Is Third Point Management allergic to technology? This $3.7 billion portfolio is pretty much a defensive construct. PG&E and Danaher, a bio pharma play, comprise 33% of assets with UnitedHealth another 7.8%. This is aggressive money management with concentration in non-cyclicals. If the economy goes downhill, a good place for capital to rest in.
Tiger Global Management’s still turning over its portfolio with a static ratio of just 17%. JD.com, its biggest position, at 16% of assets, traded over par not so long ago, but now ticks in mid-fifties, tracing a classic bearish head-and-shoulders pattern past 18 months. I pass on Tiger - still a gunslinger.
Finally, stolid Exxon Mobil pops up in Renaissance Technologies’ portfolio. This $84 billion portfolio is basically a quant operation with total turnover and just a handful of positions at 1% of assets, including Apple and Microsoft. Not my cup of tea.

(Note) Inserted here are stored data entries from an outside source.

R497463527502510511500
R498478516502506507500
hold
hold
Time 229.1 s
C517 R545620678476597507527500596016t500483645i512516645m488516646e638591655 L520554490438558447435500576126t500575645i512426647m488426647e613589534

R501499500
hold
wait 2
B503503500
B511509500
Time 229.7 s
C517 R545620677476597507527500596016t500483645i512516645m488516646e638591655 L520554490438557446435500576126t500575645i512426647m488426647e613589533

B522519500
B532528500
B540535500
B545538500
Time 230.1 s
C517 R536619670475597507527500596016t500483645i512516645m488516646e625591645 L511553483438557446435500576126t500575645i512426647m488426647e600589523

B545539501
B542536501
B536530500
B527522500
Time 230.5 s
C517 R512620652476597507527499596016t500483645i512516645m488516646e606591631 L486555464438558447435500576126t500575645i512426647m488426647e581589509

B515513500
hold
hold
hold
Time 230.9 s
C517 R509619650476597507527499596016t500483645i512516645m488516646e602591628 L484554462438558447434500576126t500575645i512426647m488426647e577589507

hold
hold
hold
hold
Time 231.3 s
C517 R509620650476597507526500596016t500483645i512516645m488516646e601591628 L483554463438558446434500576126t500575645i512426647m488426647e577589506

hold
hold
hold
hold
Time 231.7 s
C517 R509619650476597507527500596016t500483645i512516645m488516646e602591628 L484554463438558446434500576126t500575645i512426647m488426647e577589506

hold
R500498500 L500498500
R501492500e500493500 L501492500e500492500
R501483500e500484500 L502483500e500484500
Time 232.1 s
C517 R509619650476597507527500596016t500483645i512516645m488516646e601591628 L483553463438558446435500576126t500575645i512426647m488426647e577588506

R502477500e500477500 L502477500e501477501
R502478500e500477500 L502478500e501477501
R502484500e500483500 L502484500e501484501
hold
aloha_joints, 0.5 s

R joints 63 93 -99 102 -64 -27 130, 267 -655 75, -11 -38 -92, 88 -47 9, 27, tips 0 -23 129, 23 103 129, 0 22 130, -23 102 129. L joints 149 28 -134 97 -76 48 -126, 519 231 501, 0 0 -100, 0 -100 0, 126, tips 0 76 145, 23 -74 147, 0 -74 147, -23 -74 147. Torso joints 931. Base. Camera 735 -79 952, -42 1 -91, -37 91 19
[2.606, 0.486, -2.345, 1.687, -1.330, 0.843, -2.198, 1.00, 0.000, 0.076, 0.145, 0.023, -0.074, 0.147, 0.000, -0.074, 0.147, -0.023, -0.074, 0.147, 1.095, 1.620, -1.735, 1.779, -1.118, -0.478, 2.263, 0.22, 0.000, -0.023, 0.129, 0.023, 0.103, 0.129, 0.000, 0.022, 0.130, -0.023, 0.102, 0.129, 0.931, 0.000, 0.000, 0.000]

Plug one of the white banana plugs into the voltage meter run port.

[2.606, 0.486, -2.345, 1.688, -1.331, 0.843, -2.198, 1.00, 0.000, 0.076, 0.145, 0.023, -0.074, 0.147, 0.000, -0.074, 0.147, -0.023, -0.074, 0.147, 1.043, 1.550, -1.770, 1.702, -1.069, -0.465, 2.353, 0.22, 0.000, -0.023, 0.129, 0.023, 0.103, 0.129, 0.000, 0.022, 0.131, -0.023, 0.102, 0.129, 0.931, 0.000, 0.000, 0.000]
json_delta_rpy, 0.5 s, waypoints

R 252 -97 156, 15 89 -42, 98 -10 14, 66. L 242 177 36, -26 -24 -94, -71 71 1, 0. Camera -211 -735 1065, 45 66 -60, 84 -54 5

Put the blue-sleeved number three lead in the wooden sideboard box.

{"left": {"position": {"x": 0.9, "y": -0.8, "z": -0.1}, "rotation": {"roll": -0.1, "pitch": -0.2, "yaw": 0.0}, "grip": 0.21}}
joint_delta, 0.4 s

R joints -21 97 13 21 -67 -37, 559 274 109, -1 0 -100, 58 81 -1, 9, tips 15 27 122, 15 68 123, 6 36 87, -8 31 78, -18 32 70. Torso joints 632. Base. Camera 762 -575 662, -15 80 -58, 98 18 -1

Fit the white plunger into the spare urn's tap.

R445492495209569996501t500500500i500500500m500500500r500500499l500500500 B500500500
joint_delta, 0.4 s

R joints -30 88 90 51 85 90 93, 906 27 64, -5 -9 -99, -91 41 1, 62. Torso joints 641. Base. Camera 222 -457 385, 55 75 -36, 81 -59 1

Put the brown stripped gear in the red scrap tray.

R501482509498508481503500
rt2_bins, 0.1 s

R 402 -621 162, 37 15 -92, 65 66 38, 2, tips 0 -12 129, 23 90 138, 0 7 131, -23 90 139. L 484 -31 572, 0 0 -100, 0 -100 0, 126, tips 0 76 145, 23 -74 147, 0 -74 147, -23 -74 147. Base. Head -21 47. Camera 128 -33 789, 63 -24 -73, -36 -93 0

Overall, most portfolios still overweighted in technology and the internet. You don’t need a portfolio manager if this is your bias. Just buy the NASDAQ 100 Index. Reciprocally, almost all managers turned up their noses on energy. Exxon Mobil for example is practically a double past 12 months. Aside from Icahn and now Warren Buffett with his 20% plus position in Occidental Petroleum going to 50%, nobody got oil aggressive. Occidental is also a double. These operators need to re-learn how to make love in the primary position. Good for your health.